So in the MyFunc function, if you try to find the value of open, we first check the local namespace, then the global namespace, and then build the namespace. If the definition of open is not found in these 3 namespaces, a Nameerror exception is thrown.
implementation of scoping lookup

The search process above is only conceptual.

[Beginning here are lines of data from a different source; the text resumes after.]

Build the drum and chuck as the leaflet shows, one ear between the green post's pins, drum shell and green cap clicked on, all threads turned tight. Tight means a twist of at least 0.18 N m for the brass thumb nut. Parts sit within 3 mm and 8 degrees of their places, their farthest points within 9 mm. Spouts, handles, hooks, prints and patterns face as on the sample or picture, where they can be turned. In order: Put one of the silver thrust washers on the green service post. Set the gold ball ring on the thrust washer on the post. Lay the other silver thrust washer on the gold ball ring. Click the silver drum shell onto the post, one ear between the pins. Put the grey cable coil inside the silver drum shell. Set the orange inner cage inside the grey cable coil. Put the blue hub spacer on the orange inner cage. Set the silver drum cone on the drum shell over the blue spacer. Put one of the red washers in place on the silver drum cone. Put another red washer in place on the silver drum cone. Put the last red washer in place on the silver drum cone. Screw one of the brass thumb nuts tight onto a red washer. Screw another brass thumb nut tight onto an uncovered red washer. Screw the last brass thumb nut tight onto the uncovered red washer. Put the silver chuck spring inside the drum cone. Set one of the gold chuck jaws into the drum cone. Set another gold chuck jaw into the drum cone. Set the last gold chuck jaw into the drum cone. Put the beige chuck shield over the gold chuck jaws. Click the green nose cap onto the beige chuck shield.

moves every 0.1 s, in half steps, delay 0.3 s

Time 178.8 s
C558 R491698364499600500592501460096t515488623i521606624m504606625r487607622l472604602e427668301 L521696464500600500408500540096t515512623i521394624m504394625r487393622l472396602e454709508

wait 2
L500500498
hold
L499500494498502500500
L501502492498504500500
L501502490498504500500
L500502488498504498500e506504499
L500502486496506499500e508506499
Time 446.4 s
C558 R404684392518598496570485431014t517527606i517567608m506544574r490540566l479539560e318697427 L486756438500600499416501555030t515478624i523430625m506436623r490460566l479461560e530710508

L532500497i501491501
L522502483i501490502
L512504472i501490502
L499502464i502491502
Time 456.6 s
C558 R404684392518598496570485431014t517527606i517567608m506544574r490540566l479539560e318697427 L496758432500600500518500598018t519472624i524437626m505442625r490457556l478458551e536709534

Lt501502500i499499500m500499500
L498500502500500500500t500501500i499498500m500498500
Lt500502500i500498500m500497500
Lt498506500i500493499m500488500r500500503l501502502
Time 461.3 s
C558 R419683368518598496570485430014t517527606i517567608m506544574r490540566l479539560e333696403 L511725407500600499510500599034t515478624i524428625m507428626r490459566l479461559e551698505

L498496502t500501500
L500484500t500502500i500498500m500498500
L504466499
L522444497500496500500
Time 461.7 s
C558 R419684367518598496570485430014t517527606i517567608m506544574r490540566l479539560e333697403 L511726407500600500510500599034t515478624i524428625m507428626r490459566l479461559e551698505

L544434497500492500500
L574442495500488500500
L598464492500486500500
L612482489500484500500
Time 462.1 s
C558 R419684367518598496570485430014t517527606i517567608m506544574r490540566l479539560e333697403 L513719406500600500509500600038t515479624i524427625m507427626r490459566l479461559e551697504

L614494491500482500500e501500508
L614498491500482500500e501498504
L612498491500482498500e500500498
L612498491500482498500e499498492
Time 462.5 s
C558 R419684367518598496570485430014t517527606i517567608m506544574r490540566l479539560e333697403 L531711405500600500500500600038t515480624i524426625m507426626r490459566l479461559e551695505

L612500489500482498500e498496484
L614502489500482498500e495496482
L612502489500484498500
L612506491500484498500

The implementation of this lookup process gives us the space to explore the implementation.

def foo ():
 a = 1 return
 a
 
def bar (): Return
 a
 
def baz (a=1): Return
 A

Let's look at the byte code for each function:

>>> import Dis
>>> dis.dis (foo)
 2   0 load_const    1 (1)
    3 store_fast    0 ( A)
 
 3   6 load_fast    0 (a)
    9 return_value
 
>>> Dis.dis (bar)
 2   0 Load_global    0 (a)
    3 return_value
 
>>> Dis.dis (baz)
 2   0 load_fast    0 (a)
    3 return_ VALUE

Notice the difference between Foo and bar. We can immediately see that at the bytecode level, Python has already judged what a local variable is, and what is not, because Foo uses load_fast, and bar uses Load_global.

We don't specifically explain how the Python compiler knows when to generate any bytecode (perhaps that's the scope of another article), but it's understandable that Python already knows what type of lookup to perform when it executes a function.

Another easy to confuse is that Load_global can be used for both the global and the lookup of an builtin namespace. Ignoring the problem of nested scopes, you can think of this as "nonlocal." The corresponding C code is probably [1]:

Case Load_global:
 v = pyobject_getitem (f->f_globals, name);
 if (v = = NULL) {
  v = pyobject_getitem (f->f_builtins, name);
  if (v = = NULL) {
   if (pyerr_exceptionmatches (pyexc_keyerror))
    Format_exc_check_arg (
       pyexc_nameerror,
       name_error_msg, NAME);
   goto error;
  }
 }
 PUSH (v);

Even if you've never seen CPython's C code, the code above is pretty straightforward. First, check that the key name we are looking for is in the F->f_globals (Global Dictionary), and then check that the name is in the F->f_builtins (built-in dictionary), and then throw the Nameerror exception if none of the above two locations are found.
to bind a constant to a local scope

Now let's look at the first code example and understand that the last argument is actually binding a function to a function in the local scope. This is done by assigning the dict.__setitem__ to the default value of the parameter. Here's another example:

def not_list_or_dict (value): Return not
 (isinstance (value, dict) or isinstance (value, list)
 
def not_list_or_ Dict (value, _isinstance=isinstance, _dict=dict, _list=list): Return not
 (_isinstance (value, _dict) or _isinstance ( Value, _list))

Here we do the same thing and bind the objects that would otherwise be in the built-in namespace to the local scope. As a result, Python will use Local_fast instead of Load_global (global lookup). So how fast is this going to be? Let's do a simple test:

$ python-m timeit-s ' def not_list_or_dict (value): Return Not (Isinstance (value, dict) or isinstance (value, list)) ' Not_ List_or_dict '
1000000 loops, Best of 3:0.48 usec per loop
$ python-m timeit-s ' def not_list_or_dict (value, _isinstance=isinstance, _dict=dict, _list=list): Return Not (_isinstance (value, _dict) or _isinstance (value, _list)) Not_list_or_dict '
1000000 loops, Best of 3:0.423 usec per loop

In other words, about 11.9% of the Ascension [2]. 5% more than I promised at the beginning of the article!
there's more to it .

It is reasonable to assume that the speed increase lies in load_fast reading of the local scope, while Load_global examines the global scope first before examining the built-in scope. In the example function above, isinstance, dict, and list are all in the built-in namespace.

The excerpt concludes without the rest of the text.